The word and the way it was uttered in his mind were such that Dragosani could not suppress a shudder. Even he, Dragosani himself - necromancer, examiner of the dead - felt its alien awe, as if the word in itself conveyed something of the awful nature of the being or beings it named. 'Wamphyr...' he repeated it, and then:

'Here in Romania,' he quickly went on, 'there have always been legends, and in the last hundred years they've spread abroad. Personally, I've known what you are for many years now, old devil. Here they call you vampir, and in the Western world you are a vampire. There you're a creature in tales to be told at night by the fireside, stories to frighten the children to bed and stir the morbid imagination. But now I want to know what you really are. I want to separate fact from fiction. I want to take the lies out of the legend.'

He sensed a mental shrug. Then, I say it again, you would be Wamphyr. There is no other way to know it all.

'But you have a history,' Dragosani insisted. 'Five hundred years you've lain here - yes, I know that - but what of the five hundred before you died?'

Died? But I did not die. They might have murdered me, yes, for it was in their power to do so. But they chose to. The punishment they chose was greater far. They merely buried me here, undead! But that aside... you want to know my history?

'Yes!'

It's a long one, and bloody. It will take time.

'We have time, plenty of it,' said Dragosani - but he sensed a restlessness, frustration in the unseen presences. It was as if something warned him not to try his luck too far. It was not in the undead thing's nature to be pressured.

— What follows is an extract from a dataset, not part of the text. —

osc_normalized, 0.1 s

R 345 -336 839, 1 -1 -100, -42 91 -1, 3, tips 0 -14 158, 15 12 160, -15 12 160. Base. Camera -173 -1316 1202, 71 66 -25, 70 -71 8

But finally: / can tell you something of my history, yes. I can tell you what I did, but not how it was done. Not in so many words. Knowing my origins, my roots, will not help you to be of the Wamphyri, nor even to understand them. I can no more explain how to be Wamphyr than a fish could explain how to be a fish - or a bird how to be a bird. If you tried to be a fish you would drown. Launch yourself from the face of a cliff, like a bird, and you would fall and be crushed. And if the ways of simple creatures such as these are unknowable, how then the ways of the Wamphyri?